Suppose that the two arrays $$$a$$$ and $$$b$$$ of size $$$n$$$ are called $$$s$$$-complementary if and only if $$$a_i + b_i = s$$$ for all $$$1 \le i \le n$$$.

Observation 1: If we know every element of $$$a$$$, and we know $$$s$$$, we can uniquely determine the elements of $$$b$$$.

We split the problem into two cases.

The first case is if there exists at least one element in $$$b$$$ that is not missing. Then we know the required sum $$$s = a_i + b_i$$$ for every $$$1 \le i \le n$$$. For every index $$$i$$$, we know $$$b_i = s - a_i$$$. If $$$0 \le s - a_i \le k$$$ doesn't hold for some index, the answer is $$$0$$$, since it is impossible for the two arrays to be complementary while $$$0 \le b_i \le k$$$. Otherwise, the answer is $$$1$$$ from Observation 1.

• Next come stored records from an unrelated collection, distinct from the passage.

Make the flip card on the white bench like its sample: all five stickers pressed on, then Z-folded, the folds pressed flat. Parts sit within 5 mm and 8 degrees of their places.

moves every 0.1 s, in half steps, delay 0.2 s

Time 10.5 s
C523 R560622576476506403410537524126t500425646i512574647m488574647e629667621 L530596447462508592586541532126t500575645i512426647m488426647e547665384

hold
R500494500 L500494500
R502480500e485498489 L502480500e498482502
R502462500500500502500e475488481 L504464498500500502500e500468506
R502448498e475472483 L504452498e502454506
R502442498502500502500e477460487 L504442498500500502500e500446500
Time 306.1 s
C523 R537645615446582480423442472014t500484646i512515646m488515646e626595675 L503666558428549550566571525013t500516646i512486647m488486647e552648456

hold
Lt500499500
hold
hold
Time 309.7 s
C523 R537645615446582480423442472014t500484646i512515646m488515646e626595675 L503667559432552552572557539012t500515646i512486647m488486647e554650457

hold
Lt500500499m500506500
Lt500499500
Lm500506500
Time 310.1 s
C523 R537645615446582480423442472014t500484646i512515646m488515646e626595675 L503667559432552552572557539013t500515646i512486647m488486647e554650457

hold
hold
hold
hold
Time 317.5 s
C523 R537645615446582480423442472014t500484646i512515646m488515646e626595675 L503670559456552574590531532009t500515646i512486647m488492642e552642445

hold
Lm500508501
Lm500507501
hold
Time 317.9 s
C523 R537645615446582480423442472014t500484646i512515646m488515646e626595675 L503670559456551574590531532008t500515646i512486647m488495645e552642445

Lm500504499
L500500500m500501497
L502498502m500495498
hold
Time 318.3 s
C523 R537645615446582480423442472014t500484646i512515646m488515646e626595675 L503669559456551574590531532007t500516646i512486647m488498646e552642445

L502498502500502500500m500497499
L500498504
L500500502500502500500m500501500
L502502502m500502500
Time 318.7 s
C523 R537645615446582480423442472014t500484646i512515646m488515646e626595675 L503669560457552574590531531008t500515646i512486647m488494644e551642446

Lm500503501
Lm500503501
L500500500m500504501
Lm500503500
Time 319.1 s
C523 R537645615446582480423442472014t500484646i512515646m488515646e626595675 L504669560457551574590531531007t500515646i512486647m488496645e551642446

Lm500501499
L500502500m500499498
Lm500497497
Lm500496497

The second case is if every element of $$$b$$$ is missing:

Observation 2: if $$$a$$$ and $$$b$$$ are $$$s$$$-complementary, then the maximum element of $$$b$$$ is positioned at the index where the minimum element of $$$a$$$ is positioned at. That is because in order for $$$a_i + b_i = s$$$ to hold when $$$a_i$$$ is minimum, $$$b_i$$$ must be maximized.

Observation 3: The maximum element of $$$b$$$ must be at least $$$mx_a - mn_a$$$, i.e. the difference between the maximum and minimum elements of $$$a$$$.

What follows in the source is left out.